Horse Health

Winter Horse Health Concerns

Each season brings with it its own set of challenges, and winter is no different. Becca Davis, DVM, an associate veterinarian with Scenic City Veterinary Services in Dayton, Tennessee, weighs in on six common winter health issues and the best ways to successfully navigate them.

Availability of water

Becca Davis, DVM, weighs in on six common winter horse health concerns and the best ways to successfully navigate them.

As important as maintaining a clean, fresh water source is during the summer months, so too are preparations that support our horses’ consumption of water during the colder winter season. Without it, horses are more likely to experience colic. Dr. Davis says that depending upon the part of the country you live in, the lush grass of summer has a significant amount of moisture. However, she says, in the winter, those grasses dry up, and the horses are not getting as much water from them as they did before.

“If they don’t have enough moisture to lubricate their gut, they can get colic,” Davis says. “It can increase their risk of impaction because their feces are getting harder.”

To encourage water intake, Davis advises keeping water at a temperature of 40 degrees Fahrenheit. If water temperature alone is not inspiring your horses to drink, she says that water consumption can be further encouraged by mixing flavor additives, such as peppermint, into their water. Furthermore, she says, the winter season is not the time to remove the availability of a free-choice mineral block. As horses consume these minerals, just as they do during the warmer months of the year, they have an increased likelihood of drinking more water.

Still, for additional moisture, you may find that you need to further supplement their water consumption. For this, Davis advises wetting their hay.

Forage, forage, forage

“Forage is their best source of energy,” Davis says. “Since horses are going to be expending
more energy trying to keep themselves warm in the wintertime, a lot of times we encourage people to increase their forage, especially if it is really cold outside.”

She says that horses with a winter coat typically do not expend as much energy as those that have been clipped. But, especially during those early first freezes, increasing your horses’ forage consumption can help them stay warm and keep their energy supply intact so they do not lose weight or become immunocompromised.

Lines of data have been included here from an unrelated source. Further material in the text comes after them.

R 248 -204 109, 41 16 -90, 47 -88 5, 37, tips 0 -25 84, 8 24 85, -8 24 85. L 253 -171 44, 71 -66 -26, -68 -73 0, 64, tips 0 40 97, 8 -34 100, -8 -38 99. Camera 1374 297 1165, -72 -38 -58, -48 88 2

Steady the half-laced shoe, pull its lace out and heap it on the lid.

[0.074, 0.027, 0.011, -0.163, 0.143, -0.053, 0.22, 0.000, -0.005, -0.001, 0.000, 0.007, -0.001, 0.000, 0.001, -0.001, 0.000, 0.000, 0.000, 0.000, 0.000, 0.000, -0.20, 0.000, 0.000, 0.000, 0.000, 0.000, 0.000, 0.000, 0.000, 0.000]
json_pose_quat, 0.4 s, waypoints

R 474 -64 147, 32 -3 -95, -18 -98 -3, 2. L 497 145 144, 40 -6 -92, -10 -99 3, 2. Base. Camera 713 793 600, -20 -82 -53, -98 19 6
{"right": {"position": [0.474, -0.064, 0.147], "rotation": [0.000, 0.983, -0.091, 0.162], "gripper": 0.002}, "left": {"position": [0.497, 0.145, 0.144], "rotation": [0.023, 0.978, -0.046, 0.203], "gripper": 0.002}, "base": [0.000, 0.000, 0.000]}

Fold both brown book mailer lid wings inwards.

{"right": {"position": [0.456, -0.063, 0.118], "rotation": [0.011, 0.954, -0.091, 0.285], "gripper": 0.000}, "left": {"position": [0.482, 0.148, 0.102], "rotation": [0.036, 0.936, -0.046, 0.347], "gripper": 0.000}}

Older horses with dental issues affecting their ability to chew are of special concern, and it may be more difficult to increase their forage intake. For these horses, Davis recommends adding vegetable oil to their diet.

“These have a lot of energy supply and, typically, horses like them,” Davis says. While she says all horses do not need grain, specially formulated senior feeds can also benefit older horses that have difficulty consuming hay.

Shelter

Davis explains that a good way for horse owners to think about shelter is that they are a way for their animals, if they so choose, to get out of the elements, adding that they need not be elaborate. Good shelter options, she says, include stands of trees, three-sided run-in sheds or even a stall in a well-ventilated barn.

Hoof care

With fluctuations in the weather, the winter season can bring an increased risk of thrush or abscesses.

“Freezing temperatures can make the ground hard,” Davis says. “So, you may see an increase in sole bruises from walking on a different type of terrain [than they have become accustomed to during the previous season].”

Becca Davis, DVM, weighs in on six common winter horse health concerns and the best ways to successfully navigate them.

To keep your horses on track, Davis advises regularly picking your horses’ hooves out and maintaining regularly scheduled visits with your farrier.

Increased respiratory risk

Just as in other seasons, Davis says that those horses who spend more time indoors can fall victim to increased dust in their environment. But she typically sees a spike in respiratory issues during the winter months when more horses are being brought inside due to inclement weather. To mitigate the risk, she advises dampening their feed and feeding them soaked hay from the ground.

Plentiful mud

The presence of mud, which can be especially plentiful during the winter months, brings with it yet another set of management challenges. Davis explains that horses standing in mud have an increased risk of developing thrush and injuries resulting from slipping and sliding in it. To help alleviate the risk of injury, she advises investigating your options for adding a substrate for added traction and moisture absorption to those areas of your property where you frequently observe it. She says, if possible, rotating feeding areas, such as around hay rings and moving around water troughs, can also be beneficial.

Despite the additional concerns, rather than becoming a drudgery, expending a little extra effort during the wintertime can make it just another season to enjoy time with your horses.

To blanket or not?

Blankets, Davis says, are a per-person preference.

“The idea behind blanketing is good,” Davis says. “It keeps them warmer, which in turn, is going to keep them from using as much energy keeping their body condition in check.”

Becca Davis, DVM, weighs in on six common winter horse health concerns and the best ways to successfully navigate them.

But not every horse needs a blanket. While certain factors such as your horse’s age, weight and whether their winter coat is intact, should influence your blanketing decisions, most healthy horses who do not fit into one of the aforementioned categories do not require one.

Mashes

While opinions differ on whether mashes benefit your horse, many owners do favor providing them, especially during the winter months, as a method to increase water intake and temporarily provide a boost of warmth.

“I have nothing against mashes,” Davis says. “I think they are a really good way to increase water intake.”